Симонов. «Красная площадь». Мой поэт, один из самых-самых. Его «Пять страниц» я знаю все, и военные знаю, и мой первый и незабвенный «Сын артиллериста»…
Начинаю читать:
Полночь бьет над Спасскими воротами.Хорошо, уставши кочеватьИ обветрясь всякими широтами,Снова в центре мира постоять.
Это мне, мне, мне хорошо постоять! Я так устала «кочевать» по московским улицам на этих проклятых каблуках.
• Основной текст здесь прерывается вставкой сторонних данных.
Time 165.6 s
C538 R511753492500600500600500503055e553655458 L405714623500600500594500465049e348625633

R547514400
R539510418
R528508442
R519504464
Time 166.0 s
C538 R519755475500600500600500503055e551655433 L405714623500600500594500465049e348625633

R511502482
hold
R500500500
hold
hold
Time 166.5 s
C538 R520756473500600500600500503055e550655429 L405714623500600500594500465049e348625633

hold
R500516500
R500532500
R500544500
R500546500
А площадь… Я была опять на ней вчера вечером. Одна. И читала там, как заклинание: «Если бы кто знал, как замечательно помолчать здесь ночью у стены». Я искала верное «самочувствие». И я его, кажется, нашла, я не кричу, я не тороплюсь, я дошла до того места, которое мне снилось каждую ночь, я — «дома».
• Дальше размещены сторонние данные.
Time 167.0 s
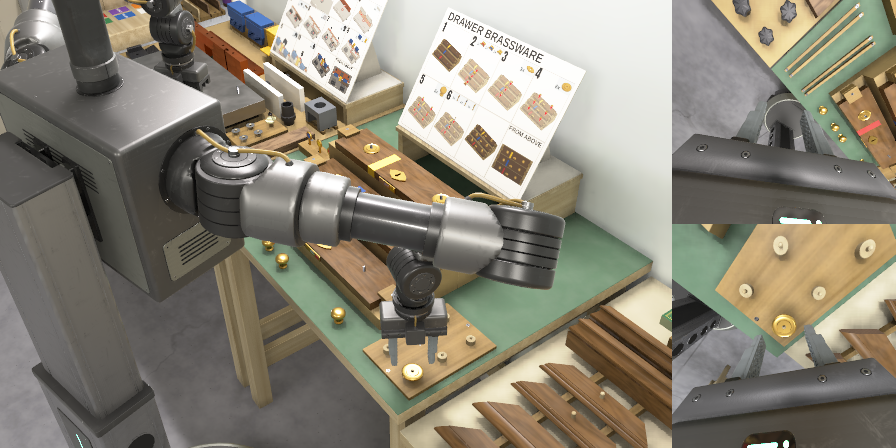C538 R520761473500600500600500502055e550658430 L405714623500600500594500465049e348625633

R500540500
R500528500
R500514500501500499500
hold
Старик сидел в центре. Его глаза были внимательны, чуть с усмешкой. Иван Тарханов улыбался тепло и «по-настоящему», на лице почти детское выражение. Радомысленский тихо сказал: «Теперь — “Верочку”».
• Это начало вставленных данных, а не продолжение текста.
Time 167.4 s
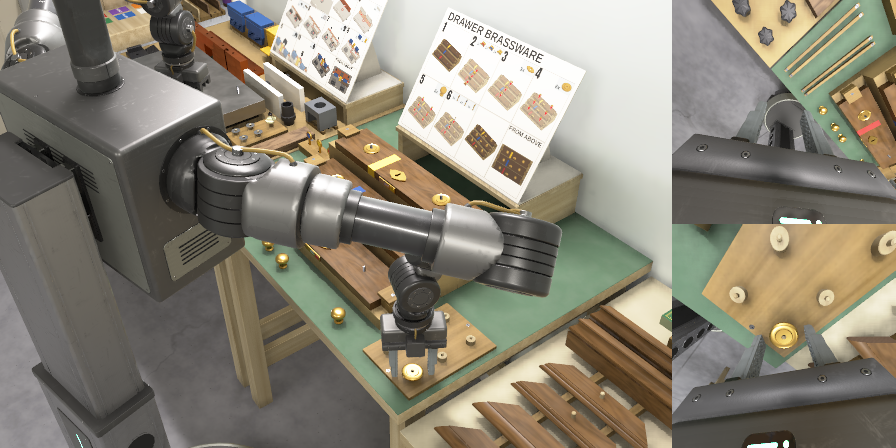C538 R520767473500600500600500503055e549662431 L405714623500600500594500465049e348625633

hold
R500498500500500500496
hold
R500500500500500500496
Моя новая подруга Галя Товстых и я стоим и ждем. Рядом с Галей — ее сестра, кругленькая, маленькая, не похожая совсем на свою утонченно-прелестную, со вздернутым носиком и бездонными близорукими глазами Галю. Молчим. Ждем. К списку ринулись все. Потом возле списка остались только те, чьи фамилии были напечатаны. Стояли. Перечитывали. Не верили глазам: «Вы смотрите, все ленинградцы прошли — вот это да, все четверо». — «А кто это Палладина?» Высокая, с длинной шеей, занятным лицом, с руками, которые не знает куда деть. Сестра Гали шепчет: «Говорят — будущая Фаина Раневская». — «Ребята, а кто Басилашвили, грузин, что ли?» Блондинистый мальчик, который так хорошо читал Маяковского, сказал: «Это я, я, я — Басилашвили, все увидели? Чтобы в дальнейшем не было вопросов». Все засмеялись, и как-то все сразу стали вместе, и стало легко, и… все позади.